My jaw aches from the pressure of holding it all back. I don’t deserve her trust—not after forcing that ring on her finger, not after dragging her into my world. But she’s here, in my arms, and I will burn cities before I let another man so much as breathe her name again.
I step over the glittering wreckage of what used to be my home and understand something I never have before. This isn’t about territory or control. Not anymore.
I’ve found my weak point. And tonight, they aimed right at it.
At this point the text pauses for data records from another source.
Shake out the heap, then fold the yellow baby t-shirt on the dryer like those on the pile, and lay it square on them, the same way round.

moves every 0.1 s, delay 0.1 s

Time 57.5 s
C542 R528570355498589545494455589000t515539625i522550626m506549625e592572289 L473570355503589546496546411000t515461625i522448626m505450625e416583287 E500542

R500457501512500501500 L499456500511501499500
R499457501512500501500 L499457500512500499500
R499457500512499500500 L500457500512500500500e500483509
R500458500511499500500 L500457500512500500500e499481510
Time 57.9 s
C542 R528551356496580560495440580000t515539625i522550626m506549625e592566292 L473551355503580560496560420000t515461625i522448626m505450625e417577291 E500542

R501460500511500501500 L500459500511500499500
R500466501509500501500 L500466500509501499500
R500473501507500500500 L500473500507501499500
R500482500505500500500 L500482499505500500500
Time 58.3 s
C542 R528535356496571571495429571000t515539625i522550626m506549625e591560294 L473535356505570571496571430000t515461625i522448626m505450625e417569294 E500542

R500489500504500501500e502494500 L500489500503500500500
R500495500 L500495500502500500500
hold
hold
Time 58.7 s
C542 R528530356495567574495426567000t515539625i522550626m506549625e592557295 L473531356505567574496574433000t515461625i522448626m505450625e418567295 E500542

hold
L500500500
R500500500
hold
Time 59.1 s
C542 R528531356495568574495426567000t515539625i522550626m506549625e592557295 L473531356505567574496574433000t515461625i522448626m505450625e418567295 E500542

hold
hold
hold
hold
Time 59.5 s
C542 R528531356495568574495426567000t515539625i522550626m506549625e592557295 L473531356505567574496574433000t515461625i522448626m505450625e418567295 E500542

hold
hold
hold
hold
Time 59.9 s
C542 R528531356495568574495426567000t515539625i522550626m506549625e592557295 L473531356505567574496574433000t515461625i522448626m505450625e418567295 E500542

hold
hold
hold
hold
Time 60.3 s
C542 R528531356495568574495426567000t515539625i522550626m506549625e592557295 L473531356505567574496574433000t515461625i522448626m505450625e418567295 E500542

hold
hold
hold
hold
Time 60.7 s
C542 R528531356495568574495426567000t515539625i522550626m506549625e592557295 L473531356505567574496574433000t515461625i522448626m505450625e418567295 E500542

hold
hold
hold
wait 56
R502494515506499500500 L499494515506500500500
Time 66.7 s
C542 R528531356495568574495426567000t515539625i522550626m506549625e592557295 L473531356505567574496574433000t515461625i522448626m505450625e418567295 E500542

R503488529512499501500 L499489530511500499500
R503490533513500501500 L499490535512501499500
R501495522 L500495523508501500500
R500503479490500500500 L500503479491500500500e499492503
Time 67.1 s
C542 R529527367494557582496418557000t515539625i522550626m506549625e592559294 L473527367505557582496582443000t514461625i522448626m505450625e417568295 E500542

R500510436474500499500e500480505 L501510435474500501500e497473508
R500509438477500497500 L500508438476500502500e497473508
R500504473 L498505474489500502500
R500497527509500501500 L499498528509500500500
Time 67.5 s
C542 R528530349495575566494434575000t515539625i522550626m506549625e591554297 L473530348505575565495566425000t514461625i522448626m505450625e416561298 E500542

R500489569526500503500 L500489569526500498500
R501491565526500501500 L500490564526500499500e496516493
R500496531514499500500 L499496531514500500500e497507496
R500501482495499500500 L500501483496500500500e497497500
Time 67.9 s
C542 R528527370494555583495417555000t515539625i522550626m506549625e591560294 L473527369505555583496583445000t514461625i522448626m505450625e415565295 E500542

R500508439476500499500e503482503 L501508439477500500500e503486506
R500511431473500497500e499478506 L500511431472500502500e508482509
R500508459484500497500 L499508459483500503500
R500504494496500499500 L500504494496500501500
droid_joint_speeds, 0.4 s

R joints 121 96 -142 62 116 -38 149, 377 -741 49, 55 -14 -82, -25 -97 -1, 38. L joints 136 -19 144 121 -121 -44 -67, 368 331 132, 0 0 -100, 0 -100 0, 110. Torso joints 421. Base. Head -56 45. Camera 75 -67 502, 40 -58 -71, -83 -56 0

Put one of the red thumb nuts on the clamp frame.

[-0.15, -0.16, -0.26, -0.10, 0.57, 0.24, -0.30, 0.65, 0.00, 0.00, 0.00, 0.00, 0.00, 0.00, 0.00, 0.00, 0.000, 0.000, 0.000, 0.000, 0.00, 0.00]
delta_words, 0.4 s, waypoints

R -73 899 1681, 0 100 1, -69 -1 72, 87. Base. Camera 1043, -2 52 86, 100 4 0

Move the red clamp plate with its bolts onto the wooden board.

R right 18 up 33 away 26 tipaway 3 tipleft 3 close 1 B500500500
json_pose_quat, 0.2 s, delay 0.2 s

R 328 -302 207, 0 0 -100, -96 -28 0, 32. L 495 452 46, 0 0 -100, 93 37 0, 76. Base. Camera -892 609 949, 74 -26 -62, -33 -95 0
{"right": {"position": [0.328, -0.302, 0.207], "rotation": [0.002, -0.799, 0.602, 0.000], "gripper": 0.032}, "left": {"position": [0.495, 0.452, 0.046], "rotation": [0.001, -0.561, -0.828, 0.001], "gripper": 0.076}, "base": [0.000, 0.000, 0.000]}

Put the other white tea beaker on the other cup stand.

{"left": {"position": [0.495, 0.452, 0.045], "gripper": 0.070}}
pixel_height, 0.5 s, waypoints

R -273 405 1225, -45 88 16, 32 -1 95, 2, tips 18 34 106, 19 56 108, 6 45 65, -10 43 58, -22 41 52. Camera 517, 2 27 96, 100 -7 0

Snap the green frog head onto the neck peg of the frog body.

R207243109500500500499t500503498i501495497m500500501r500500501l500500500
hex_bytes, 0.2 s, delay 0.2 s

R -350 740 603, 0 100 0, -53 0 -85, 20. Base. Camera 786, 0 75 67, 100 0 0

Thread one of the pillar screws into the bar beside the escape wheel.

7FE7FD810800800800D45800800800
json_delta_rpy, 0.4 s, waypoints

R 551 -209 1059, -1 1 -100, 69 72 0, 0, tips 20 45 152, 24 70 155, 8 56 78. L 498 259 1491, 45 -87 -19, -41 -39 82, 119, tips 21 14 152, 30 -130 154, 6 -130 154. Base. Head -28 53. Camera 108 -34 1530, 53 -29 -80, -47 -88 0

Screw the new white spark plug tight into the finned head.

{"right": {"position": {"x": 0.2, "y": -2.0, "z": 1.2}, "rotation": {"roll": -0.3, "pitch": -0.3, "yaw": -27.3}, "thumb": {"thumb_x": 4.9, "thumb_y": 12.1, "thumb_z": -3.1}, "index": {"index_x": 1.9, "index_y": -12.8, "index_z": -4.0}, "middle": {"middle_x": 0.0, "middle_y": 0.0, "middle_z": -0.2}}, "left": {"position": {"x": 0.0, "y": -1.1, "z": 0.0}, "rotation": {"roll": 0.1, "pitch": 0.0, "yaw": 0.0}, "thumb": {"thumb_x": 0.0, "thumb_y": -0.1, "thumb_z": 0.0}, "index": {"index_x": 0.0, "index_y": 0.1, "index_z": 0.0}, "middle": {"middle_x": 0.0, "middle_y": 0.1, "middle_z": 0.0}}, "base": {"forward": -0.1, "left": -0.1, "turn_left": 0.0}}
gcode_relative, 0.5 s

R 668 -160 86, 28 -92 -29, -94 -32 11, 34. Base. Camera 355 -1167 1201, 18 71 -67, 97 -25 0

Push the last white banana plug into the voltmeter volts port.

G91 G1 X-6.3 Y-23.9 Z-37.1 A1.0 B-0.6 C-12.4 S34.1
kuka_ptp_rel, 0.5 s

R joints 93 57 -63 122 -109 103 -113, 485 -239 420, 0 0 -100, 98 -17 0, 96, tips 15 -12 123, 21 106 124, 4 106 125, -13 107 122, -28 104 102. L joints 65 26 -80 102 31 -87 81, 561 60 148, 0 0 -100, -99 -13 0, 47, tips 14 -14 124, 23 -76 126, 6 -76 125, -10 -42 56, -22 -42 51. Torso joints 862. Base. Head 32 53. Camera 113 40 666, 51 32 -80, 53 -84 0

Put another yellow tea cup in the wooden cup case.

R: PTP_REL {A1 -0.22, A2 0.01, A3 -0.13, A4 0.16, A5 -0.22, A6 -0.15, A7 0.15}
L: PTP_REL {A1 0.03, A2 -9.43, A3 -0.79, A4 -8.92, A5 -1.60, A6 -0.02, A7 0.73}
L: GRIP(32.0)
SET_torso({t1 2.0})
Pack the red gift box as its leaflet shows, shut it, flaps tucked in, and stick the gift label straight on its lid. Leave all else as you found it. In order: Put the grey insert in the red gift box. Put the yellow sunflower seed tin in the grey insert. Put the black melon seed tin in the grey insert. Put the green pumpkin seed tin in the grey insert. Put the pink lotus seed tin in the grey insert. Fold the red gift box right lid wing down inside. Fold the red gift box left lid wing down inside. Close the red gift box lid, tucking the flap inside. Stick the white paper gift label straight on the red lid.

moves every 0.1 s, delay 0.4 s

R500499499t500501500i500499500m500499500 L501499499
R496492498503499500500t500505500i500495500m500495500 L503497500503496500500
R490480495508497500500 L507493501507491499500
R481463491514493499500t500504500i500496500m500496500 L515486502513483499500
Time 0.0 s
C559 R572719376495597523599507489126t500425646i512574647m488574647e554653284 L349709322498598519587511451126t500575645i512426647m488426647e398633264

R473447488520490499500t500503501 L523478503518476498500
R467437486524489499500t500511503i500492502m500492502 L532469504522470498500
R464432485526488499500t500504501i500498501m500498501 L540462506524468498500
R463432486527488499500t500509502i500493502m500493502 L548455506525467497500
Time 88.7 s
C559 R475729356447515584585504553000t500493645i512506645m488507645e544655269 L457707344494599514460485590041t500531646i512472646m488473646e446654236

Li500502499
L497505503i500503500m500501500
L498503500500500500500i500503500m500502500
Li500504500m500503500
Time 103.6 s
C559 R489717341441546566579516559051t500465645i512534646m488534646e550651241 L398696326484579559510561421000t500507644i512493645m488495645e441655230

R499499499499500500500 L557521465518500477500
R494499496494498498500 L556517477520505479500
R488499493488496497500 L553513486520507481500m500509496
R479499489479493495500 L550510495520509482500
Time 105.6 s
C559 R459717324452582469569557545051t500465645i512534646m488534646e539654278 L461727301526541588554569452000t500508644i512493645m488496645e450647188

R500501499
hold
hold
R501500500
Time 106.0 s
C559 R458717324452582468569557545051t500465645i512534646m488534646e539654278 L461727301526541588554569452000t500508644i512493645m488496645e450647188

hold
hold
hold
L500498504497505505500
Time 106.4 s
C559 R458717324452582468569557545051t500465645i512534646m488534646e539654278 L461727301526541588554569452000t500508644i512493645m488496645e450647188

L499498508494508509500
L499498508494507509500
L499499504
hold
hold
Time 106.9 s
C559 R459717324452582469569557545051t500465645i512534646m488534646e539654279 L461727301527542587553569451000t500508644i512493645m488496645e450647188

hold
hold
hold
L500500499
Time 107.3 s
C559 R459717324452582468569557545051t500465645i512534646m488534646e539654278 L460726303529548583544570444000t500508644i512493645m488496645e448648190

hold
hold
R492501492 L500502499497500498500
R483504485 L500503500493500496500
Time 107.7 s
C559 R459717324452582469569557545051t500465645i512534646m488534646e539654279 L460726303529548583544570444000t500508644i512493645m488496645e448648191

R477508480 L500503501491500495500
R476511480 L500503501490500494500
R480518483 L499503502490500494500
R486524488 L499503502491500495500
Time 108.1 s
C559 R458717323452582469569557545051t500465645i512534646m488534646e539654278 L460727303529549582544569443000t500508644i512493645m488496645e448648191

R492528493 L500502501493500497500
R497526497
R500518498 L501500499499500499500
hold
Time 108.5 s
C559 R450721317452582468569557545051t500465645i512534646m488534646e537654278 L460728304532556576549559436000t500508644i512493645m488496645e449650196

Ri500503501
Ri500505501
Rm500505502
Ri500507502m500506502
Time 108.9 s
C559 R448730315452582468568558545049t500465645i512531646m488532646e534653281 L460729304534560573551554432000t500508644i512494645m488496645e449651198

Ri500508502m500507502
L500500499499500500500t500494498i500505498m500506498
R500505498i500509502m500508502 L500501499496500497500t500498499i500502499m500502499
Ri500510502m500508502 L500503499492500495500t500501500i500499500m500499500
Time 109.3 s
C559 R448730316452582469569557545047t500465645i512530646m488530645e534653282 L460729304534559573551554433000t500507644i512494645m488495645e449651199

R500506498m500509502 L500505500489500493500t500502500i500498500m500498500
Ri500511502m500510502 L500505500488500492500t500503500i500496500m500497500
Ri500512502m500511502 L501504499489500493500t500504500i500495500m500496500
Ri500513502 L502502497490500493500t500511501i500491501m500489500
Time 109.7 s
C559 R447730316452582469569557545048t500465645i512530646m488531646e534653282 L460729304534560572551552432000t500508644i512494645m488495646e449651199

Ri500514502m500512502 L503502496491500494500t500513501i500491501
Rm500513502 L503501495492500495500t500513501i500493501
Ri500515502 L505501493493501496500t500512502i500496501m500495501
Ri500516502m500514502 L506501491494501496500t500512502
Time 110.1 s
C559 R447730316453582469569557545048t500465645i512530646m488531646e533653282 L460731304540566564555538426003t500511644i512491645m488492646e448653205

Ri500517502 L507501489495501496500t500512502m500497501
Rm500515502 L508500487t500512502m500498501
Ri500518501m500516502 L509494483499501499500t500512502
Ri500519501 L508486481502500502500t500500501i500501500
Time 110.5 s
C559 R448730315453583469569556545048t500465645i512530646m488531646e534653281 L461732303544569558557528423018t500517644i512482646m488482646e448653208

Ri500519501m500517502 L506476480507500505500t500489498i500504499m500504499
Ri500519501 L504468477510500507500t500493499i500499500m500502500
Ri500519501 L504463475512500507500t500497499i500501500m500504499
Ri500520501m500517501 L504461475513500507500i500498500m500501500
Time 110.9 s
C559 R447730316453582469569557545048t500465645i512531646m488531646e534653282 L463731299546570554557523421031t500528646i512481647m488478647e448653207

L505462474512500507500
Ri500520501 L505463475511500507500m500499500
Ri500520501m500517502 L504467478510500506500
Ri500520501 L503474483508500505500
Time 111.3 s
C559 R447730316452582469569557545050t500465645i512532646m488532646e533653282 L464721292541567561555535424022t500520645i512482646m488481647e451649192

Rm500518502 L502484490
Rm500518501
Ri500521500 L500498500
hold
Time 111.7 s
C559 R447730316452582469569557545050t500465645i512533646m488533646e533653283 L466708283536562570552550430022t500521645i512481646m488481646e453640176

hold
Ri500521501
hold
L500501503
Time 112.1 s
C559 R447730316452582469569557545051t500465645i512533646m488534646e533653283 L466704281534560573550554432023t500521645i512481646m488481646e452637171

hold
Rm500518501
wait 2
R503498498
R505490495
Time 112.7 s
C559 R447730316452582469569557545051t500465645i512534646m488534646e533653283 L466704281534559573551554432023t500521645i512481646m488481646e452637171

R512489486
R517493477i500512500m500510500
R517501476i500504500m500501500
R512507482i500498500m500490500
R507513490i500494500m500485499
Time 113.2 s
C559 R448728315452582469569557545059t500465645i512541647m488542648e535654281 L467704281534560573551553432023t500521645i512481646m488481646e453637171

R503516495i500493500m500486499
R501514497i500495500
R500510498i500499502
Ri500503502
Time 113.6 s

Her. And they missed by inches.
If she’d moved a second slower, if I hadn’t pulled her down fast enough—
My grip tightens reflexively.
Zara shifts slightly, her cheek brushing my neck, her whisper so small it nearly breaks me. “I didn’t see it coming.”
“I know, Angel,” I breathe. “That’s on me. It’s my job to see the threat before it lands, and I failed.”
“No,” she says, shaking her head faintly. “You pulled me down. You covered me, protected me. You didn’t fail.”
She’s defending me. Even now. Even like this.
I inhale deep through my nose again, trying to tamp down the rage boiling under the surface. But it’s useless. The only thing I want right now is blood. Retribution. I want to bury Anthony Falco so deep his own father won’t be able to dig him out.
But first, I have to get her out of here.
I adjust my hold on her as the elevator doors open. I press the button for the garage and we descend. Lars is doing his part. The estate will be on lockdown. No one gets in. No one leaves. Zara will be safe.
And when I’m sure of that?
I’m going to burn Falco’s entire world to ash.